É difícil uma discussão política, especialmente se ela ocorrer na Internet, ser feita de modo trankilis, civilizado, sem desqualificações pessoais. Muitos pensam que se a discordância é profunda (por exemplo, entre um liberal e um bolsonarista), isso somente pode ser explicado por uma das partes ser ou um ignorante ou um canalha, ou seja, ou por uma das partes ter um cérebro malnutrido ou por ser uma pessoa mal-intencionada (isso valeria para um debate entre esquerdista e bolsonarista, entre esquerdista e liberal e tantos outros).
De minha parte, tendo sempre a pensar que as pelejas envolvem alguma desnutrição mental (por exemplo, um carinha joga mal o jogo das boas definições, não é muito arguto na aplicação dos princípios, presta pouca atenção ao que lê e assim por diante). Acho desagradável pensar que as pessoas digladiam-se por divergências de opiniões a partir de intenções moralmente corrompidas, a partir de alguma canalhice vagabundinha.
A tese socrático-platônica de que o mal provém da ignorância é atraente. Parece que o nazareno também curtia essa posição. Ele diz à turba que torcia pela sua condenação: “Pai, perdoa-lhes, pois eles não sabem o que fazem” (adoro essa frase). Provavelmente Jesus estava sugerindo que, se soubessem o que estavam fazendo, não mereceriam perdão.

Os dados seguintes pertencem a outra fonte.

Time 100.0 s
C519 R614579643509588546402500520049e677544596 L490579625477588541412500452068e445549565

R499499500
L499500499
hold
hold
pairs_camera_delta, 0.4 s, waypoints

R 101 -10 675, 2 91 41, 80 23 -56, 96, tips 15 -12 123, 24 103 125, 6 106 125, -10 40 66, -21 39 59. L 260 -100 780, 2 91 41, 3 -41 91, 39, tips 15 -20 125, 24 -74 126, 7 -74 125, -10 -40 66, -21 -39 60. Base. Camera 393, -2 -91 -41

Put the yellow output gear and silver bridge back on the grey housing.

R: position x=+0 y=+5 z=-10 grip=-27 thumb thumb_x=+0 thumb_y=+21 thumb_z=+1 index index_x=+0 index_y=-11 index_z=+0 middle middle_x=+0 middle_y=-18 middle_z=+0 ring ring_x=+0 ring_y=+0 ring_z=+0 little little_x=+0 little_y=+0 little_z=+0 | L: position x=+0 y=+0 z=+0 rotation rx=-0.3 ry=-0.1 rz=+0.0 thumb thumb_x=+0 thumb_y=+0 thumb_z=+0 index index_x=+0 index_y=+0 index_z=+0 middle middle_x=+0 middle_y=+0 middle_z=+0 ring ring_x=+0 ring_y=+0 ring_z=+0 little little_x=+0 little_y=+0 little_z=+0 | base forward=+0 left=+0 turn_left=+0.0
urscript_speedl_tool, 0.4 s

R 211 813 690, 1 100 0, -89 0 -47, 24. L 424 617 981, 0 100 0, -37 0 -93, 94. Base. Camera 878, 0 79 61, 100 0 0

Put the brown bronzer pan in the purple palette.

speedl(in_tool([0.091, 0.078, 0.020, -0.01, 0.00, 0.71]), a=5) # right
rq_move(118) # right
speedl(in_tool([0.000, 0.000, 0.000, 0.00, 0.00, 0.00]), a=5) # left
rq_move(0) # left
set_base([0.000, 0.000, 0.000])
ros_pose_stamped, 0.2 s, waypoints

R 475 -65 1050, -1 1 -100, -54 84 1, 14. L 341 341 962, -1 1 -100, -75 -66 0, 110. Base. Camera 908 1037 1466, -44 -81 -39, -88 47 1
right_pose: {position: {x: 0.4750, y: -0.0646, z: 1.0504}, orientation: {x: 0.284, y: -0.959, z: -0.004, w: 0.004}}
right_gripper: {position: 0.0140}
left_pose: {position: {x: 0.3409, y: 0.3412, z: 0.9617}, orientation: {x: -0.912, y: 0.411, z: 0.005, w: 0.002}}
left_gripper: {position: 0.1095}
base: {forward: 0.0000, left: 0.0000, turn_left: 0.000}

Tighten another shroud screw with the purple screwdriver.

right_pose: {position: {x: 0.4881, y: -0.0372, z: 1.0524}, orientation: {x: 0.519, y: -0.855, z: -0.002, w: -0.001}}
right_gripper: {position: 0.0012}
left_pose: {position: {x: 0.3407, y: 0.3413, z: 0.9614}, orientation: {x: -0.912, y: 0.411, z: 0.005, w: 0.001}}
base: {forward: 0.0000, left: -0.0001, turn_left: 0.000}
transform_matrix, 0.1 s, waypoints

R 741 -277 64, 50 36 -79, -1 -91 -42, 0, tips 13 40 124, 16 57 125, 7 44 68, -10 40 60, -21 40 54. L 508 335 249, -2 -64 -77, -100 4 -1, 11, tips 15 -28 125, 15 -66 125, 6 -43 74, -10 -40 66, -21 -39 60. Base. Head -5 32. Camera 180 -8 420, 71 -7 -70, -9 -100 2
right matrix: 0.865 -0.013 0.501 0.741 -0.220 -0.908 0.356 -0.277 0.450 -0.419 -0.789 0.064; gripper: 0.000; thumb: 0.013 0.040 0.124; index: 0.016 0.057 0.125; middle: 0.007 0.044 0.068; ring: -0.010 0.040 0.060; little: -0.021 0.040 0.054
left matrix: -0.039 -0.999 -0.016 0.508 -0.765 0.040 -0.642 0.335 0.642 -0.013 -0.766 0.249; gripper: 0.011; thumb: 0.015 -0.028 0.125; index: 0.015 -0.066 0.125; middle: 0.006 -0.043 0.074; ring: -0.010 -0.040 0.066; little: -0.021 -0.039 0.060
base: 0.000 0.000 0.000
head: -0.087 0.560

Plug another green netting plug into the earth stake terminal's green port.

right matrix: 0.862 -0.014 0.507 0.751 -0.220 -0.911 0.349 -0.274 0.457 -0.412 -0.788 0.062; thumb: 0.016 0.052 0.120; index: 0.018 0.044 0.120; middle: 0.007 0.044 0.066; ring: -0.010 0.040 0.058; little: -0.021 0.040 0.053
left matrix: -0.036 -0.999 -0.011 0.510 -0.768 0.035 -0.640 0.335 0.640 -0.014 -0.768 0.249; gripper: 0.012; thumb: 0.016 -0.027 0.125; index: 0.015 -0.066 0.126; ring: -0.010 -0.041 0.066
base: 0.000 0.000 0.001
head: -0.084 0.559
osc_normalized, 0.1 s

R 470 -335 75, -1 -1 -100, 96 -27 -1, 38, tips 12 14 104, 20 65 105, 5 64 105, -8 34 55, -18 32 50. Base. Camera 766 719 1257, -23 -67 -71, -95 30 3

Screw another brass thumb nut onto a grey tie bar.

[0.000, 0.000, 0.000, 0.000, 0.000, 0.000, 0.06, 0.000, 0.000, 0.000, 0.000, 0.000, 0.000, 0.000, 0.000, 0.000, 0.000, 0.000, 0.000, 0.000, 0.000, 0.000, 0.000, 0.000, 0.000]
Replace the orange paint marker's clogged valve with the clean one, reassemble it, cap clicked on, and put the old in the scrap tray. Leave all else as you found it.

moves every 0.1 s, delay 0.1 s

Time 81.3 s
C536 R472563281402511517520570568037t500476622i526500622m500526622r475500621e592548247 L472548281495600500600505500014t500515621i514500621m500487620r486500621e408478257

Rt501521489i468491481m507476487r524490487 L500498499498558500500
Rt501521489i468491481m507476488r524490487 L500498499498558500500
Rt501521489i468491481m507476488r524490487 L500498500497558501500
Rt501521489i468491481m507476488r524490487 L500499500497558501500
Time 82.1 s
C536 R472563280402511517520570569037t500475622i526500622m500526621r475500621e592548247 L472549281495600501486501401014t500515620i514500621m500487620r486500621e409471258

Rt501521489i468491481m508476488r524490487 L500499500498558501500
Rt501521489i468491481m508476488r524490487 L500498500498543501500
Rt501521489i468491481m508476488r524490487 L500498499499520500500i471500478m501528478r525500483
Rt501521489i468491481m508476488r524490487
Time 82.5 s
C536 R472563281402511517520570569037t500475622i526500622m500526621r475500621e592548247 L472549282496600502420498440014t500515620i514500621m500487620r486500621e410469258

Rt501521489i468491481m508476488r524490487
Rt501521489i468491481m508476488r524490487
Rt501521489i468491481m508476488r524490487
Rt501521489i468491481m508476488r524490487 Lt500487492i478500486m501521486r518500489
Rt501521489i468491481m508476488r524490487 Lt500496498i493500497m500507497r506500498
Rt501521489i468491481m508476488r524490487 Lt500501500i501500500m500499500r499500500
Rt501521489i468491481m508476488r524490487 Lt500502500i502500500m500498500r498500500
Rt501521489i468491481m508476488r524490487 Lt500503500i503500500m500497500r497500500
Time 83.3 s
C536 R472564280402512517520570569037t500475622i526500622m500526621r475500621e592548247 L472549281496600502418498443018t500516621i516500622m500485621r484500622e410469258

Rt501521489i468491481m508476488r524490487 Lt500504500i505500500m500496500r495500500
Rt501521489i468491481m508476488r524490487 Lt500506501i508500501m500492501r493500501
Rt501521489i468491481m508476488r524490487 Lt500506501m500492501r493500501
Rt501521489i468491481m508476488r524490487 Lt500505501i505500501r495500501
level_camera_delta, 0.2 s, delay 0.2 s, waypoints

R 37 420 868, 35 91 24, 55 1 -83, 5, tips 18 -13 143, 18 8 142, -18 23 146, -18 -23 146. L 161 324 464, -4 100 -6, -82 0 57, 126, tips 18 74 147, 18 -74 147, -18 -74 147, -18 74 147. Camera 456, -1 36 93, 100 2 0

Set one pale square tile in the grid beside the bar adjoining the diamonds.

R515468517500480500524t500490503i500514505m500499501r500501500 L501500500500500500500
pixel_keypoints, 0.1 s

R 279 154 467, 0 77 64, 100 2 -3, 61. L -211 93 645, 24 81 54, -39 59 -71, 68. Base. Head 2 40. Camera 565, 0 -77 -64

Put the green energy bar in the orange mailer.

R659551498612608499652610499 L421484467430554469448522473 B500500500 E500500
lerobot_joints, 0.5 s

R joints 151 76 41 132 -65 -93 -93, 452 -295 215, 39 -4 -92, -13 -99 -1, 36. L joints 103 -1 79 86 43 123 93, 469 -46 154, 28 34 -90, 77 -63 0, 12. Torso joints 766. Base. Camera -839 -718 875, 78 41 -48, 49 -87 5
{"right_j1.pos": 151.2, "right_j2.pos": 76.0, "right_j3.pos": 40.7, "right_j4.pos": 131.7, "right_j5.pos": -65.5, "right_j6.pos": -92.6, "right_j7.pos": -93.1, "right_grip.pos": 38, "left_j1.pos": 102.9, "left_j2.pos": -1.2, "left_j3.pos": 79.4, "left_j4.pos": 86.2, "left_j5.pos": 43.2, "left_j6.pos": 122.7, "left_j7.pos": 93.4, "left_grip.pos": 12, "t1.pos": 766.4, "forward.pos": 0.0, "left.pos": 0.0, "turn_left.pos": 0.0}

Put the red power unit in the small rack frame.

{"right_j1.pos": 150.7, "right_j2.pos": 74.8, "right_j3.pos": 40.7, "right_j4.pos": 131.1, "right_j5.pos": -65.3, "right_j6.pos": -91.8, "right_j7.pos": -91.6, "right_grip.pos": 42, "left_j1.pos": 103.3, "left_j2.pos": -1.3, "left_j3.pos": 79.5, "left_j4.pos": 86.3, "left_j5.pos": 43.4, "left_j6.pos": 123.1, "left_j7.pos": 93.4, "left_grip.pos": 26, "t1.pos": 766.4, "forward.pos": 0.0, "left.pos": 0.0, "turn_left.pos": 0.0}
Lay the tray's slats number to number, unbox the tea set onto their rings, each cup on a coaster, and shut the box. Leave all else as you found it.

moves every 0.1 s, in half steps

Teria um efeito benfazejo admitir que o opositor num debate não é um sujeitinho perverso, não é um cara que quer apenas a vitória retórica, que não deseja nada além dos aplausos da plateia, não dando importância ao fato de que isso pode implicar o uso de estratagemas imorais (como caluniar, difamar, injuriar, mentir, mentir, mentir e também, claro, fazer de vez em quando algumas insinuaçõezinhas vagabundas). Seria tão legal se as pessoas apenas errassem por algum descuido com a lógica, com as sutilezas de um texto. Digo “seria legal”, mas na realidade acredito mesmo que é isso que ocorre na maioria das vezes.
Em geral, somos bons, amamos a verdade e apenas erramos porque nos falta alguma informação, algum conhecimento, alguma penetração maior nos assuntos. Por vezes, acontece apenas que não conseguimos suportar as dubiedades de um discurso (ou não conseguimos lidar com o fato banal de que os outros nos consideram imbecis presunçosos, ridículos e equivocados). Quem sabe o indivíduo fique mais propenso à testilha porque aconteceu algo ruim no dia (talvez eu esteja melindrado por outras razões e não pelo que você disse ou porque não gosto muito do teu nariz, que é um pouco torto). A mim pelo menos faz um bem danado pensar que, no âmago, as pessoas são legais (não todas claro, mas a maioria delas). De fato, às vezes, as pessoas comportam-se mal num debate apenas porque estão passando por fases difíceis da vida, fases que as conduzem à incompreensão de coisas simples (coisas como: se a=b e b=c, então a=c). Em alguns casos, trata-se apenas de imaturidade biográfica, de virgindade existencial da pessoa, da vaidade besta da pobre criatura.
Por isso, é reconfortante o sentimento de empatia, de que somos iguais, intelectualmente limitados e moralmente frágeis. A tolerância viceja com esses adubos emotivos. Os seres humanos são lindos (claro, claro, também são feios, mas são muito menos feios do que pensamos).